Journal of Renal Nutrition
Publication Date
DOI: 10.1053/j.jrn.2011.10.019
  • Biology
  • Medicine


Cardiovascular disease is the major cause of death in patients with renal insufficiency, accounting for 50% of all deaths in renal replacement therapy patients. Mortality from cardiovascular diseases in these patients is approximately 9% per year, which is about 30 times the risk in the general population.

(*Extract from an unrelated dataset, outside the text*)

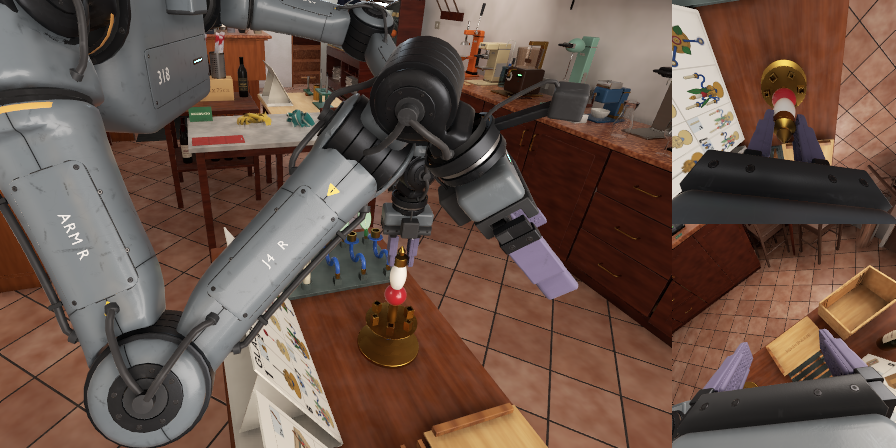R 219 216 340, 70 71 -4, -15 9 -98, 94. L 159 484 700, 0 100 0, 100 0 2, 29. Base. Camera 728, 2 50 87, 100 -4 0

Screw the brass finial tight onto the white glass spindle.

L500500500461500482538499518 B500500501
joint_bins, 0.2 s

So far, intensive interventions to the general risk factors, such as high levels of low-density lipoprotein -cholesterol or C-reactive protein, have not been successful in improving their cardiovascular outcomes, suggesting that the beneficial effect of risk reduction may be overwhelmed by accumulated risk memorized by long-term exposure to oxidative stress during the progression of renal failure. This irreversible memory effect may be mediated by advanced glycation end products (AGEs), the generation of which has been implicated to be deeply associated with increased oxidative stress. To examine whether circulating AGEs predict future cardiovascular events, a cohort containing 386 (243 male, 142 female) hemodialysis patients was set up. The patients were examined for plasma pentosidine at registration (December 2005) and were followed until March 2010. Patients with high tertile for plasma pentosidine exhibited significantly higher risk for cardiovascular events (hazard risk: 1.74, 95% confidence interval: 1.11 to 2.74, P = .017). Comparisons of the risk of high plasma pentosidine in key subgroups showed that the risk of the high tertile was more prominent in patients with low serum albumin levels. Thus, AGE levels could represent accumulated oxidative stress during the progression of CKD, and their measurements would be useful for stratification of the cardiovascular risks in patients with ESRD.